Pastor’s Notes: The Opposite of Addiction is Connection

Group of people talking with Pastor Mike with balloons

Dear Friends,

Last week someone (thanks Betsey!) texted me a TED talk by Johann Hari, an author whose books really make me think.  In the talk Mr. Hari says “the opposite of addiction is connection.”  He makes a compelling argument that healing in addiction is more successful if we find ways to connect to each other.  

Dr. King says, “we are all tied together in an inescapable network of mutuality” – something so obvious it might seem like – “duh.”  Here is the thing, for example, one might say (okay, okay, I might say) – the immigration issue roiling our nation right now (and for a long while – not only in recent history, but throughout the long history of our nation) is a question of who is welcome and who is not.  Who believes we are tied together and who believes we are not.

The whole Bible is an argument about who is in and who is out if you get right down to it.  There is never a time in the whole history of the prophets in the Bible where God says, “I’m really angry at y’all, because you are just too welcoming of the stranger!”  Not once.  God says over and over again to the people who escaped slavery in Egypt “remember you were once strangers in this land.”

A good thing for us all to remember.  Even every day.  

And this is not only about immigrants.  No, no, no.  We have difficult times in communities AND churches welcoming people who are different from us by ethnicity, economics, gender fluidity, language, etc.…. And we have a really difficult, difficult time admitting it while we like to point fingers at those who aren’t as welcoming to our favorite groups.

AND, it is absolutely true immigration issues are not simple things (nor any of the others I mention above); they are quite complex and require real nuance, thought, intelligence, and wise policy.  I want us to be a place where those things can happen.

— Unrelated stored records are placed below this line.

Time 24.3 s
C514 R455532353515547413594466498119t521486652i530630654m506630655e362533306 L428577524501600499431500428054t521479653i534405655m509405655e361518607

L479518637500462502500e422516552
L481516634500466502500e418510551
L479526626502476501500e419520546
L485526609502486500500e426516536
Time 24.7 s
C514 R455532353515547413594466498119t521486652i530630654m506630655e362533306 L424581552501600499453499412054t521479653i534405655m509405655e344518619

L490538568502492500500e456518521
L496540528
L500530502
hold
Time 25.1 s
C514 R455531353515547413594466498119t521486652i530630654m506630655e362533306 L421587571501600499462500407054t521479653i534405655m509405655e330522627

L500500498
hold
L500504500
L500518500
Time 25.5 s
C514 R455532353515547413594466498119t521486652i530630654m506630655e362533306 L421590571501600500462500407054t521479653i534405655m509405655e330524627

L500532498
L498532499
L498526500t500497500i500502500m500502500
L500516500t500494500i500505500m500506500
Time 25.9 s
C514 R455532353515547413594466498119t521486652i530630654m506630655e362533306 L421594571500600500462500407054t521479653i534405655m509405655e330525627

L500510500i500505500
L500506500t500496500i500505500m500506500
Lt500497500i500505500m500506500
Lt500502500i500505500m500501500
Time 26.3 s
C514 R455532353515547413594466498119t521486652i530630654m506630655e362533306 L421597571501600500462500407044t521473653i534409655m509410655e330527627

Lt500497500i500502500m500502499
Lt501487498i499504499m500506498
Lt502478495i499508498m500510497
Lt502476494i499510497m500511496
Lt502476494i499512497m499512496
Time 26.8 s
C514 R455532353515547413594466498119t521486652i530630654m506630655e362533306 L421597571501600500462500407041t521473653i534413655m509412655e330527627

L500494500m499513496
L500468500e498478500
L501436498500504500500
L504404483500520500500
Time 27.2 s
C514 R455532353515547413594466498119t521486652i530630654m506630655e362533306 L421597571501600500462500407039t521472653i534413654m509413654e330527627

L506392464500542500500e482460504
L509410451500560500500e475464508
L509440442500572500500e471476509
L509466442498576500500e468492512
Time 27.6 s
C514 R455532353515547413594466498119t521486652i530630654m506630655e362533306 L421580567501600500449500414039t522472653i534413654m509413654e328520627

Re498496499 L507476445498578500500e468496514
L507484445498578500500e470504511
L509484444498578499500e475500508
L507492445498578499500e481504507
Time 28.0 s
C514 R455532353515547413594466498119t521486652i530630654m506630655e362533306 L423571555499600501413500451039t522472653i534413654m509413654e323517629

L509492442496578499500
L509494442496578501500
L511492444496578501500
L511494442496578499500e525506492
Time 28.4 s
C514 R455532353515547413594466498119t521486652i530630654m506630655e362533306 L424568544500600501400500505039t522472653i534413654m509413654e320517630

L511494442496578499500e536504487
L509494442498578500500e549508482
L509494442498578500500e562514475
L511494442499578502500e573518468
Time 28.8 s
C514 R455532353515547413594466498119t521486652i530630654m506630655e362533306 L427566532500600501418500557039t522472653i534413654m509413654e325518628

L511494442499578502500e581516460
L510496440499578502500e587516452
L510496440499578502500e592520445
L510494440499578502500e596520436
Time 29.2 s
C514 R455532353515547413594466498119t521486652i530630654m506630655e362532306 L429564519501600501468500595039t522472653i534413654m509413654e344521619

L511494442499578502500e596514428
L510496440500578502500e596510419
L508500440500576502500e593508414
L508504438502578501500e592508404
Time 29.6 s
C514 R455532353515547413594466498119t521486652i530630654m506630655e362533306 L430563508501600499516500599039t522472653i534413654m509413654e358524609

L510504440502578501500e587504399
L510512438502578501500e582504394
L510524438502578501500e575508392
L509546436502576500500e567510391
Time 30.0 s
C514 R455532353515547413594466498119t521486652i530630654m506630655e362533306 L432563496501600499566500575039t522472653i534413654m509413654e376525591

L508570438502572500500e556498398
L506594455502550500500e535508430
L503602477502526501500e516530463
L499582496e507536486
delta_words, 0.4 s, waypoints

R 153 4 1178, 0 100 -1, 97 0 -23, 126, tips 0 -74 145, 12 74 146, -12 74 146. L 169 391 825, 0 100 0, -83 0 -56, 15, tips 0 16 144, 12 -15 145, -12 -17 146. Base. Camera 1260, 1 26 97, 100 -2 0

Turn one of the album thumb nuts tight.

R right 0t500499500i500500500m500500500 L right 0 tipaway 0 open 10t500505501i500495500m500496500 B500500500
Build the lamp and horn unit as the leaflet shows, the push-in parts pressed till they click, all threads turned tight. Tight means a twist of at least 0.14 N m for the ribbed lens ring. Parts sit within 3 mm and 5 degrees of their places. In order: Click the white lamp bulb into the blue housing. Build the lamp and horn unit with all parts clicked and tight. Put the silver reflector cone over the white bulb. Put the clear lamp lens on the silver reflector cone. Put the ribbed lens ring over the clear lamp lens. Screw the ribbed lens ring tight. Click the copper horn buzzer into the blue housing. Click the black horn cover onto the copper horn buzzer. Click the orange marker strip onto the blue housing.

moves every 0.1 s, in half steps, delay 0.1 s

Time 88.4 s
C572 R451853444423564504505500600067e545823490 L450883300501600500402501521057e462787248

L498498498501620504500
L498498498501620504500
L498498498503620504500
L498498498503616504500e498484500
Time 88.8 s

Human kindness is an excellent place to begin.   And those of us in the faith community, in the Christian community, ought to be the first to say it, the first to critique ourselves about it, the first to highlight new practices leading us to see one another more clearly, honestly, and joyfully.

Late last summer, Destiny Bort and Max Miller welcomed their child Enzo into the world. (I got to see him the day he was born.)  Cam and Duncan Hutchins’s child may be born by the time you receive this email.  More connections joining us all the time…isn’t this how we hope the world will receive these children?

Keep tellin’ the Story,

Michael Mather signature

Mike

Enjoy the Los Angeles Gay Men’s Chorus singing a song of welcome “Home.”

This week’s takeaway: We are all tied together in an inescapable network of mutuality.